В. Дудинцев сохранил завидную верность теме противостояния изворотливым хамелеонам и успешным приспособленцам. Ни в нашумевшем в 50-е годы романе «Не хлебом единым», ни в опубликованных в 80-е «Белых одеждах» политического конфликта как такового нет. Но он даёт о себе знать, когда о генетике Посошкове, например, начинают поговаривать « с угрозой те, кто любит нажимать на педали и готов пустить в ход словечко «враг». Те же люди выводят на улицу из зала заседаний Всесоюзной академии сельскохозяйственных наук профессора, осмелившегося бросить им в лицо обвинение в мракобесии. Руку тех же людей мы узнаём, когда приехавший инспектировать научную работу в институте Дёжкин признаётся, что ему не нравятся приказы министра Кафтанова и что он считает их ударом по науке. Устами своего героя Дудинцев переводит вопрос в чисто нравственную плоскость — есть, мол, от природы люди плохие и хорошие: «Один кошку ногой подденет, а другой задумается, как быть, если на его стуле Мурка сидит, а ему надо сесть...».
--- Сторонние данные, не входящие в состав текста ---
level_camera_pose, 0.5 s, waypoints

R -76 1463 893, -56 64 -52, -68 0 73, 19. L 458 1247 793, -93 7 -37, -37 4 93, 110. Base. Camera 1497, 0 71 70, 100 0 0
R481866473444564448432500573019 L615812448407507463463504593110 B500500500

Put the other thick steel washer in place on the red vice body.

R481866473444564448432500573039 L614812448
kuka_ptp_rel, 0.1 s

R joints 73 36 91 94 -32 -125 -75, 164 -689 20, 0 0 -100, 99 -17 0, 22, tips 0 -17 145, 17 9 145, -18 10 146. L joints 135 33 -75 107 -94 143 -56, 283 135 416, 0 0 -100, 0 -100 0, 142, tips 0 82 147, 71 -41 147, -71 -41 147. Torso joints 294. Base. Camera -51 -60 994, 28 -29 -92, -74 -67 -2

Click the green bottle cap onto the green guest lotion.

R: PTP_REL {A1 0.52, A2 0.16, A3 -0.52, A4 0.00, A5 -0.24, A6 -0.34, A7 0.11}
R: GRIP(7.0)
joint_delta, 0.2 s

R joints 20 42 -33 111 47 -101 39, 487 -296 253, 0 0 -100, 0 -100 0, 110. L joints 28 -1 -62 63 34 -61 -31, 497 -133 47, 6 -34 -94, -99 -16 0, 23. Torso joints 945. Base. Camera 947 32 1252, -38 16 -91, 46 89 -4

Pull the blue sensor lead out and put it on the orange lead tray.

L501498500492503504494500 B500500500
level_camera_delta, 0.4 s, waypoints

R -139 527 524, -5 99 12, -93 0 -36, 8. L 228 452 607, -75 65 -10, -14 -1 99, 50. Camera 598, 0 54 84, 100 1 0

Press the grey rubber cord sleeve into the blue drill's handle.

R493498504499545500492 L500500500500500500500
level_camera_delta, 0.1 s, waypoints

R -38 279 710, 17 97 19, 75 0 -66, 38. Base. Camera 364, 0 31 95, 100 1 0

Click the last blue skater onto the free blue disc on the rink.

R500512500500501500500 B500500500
            Одной природой, однако, не объяснить атмосферы всепроникающего недоверия и подозрительности. Инспектировавший вместе с Дёжкиным институт Василий Степанович Цвях после собрания говорит: «С этой биологической наукой сегодня все стали следователями. Смотрят друг на друга, норовят с хвоста зайти. Конечно, в таких условиях держи ухо востро. Брякнешь что не так — и нет человека». О том, что дело обстояло так не только в биологической или какой-нибудь другой науке, читаем у Евтушенко:

 

                                   Какое наступает отрезвленье,

                                   как наша совесть к нам потом строга,

                                   когда в застольном чьём-то откровенье

                                   не замечаем вкрадчивость врага.

 

            Гораздо хуже, сетует поэт, то, что само присутствие в нашем обществе ряженых отравляло всех и вся:

                                   Страшнее, чем принять врага за друга,

                                   принять поспешно друга за врага.

 

            Уничтожающую характеристику перерожденцу (помните, как у Блока: «Был Ванька наш, а стал буржуй»?) в романе «Белые одежды» даёт полковник Свешников. О своём теперешнем начальнике Николае Ассикритове он говорит, что такие люди всегда считают себя правыми: куда ни шагнёт — там и прав. И слова-то у него самые правильные: «Исторически...», «Революционное правосознание...», «Интересы рабочего класса...» - и всё врёт». И обращаясь мысленно к погибшим на гражданской войне товарищам, он в отчаянии восклицает: «Ребята! Революционеры! Вы проворонили своего классового врага! Вы так старались, боролись с классовым врагом, а он сидел рядом с вами и подсказывал, кого надо убрать. Всю жизнь ходили с ним в обнимку. И своих уничтожали под его дудку».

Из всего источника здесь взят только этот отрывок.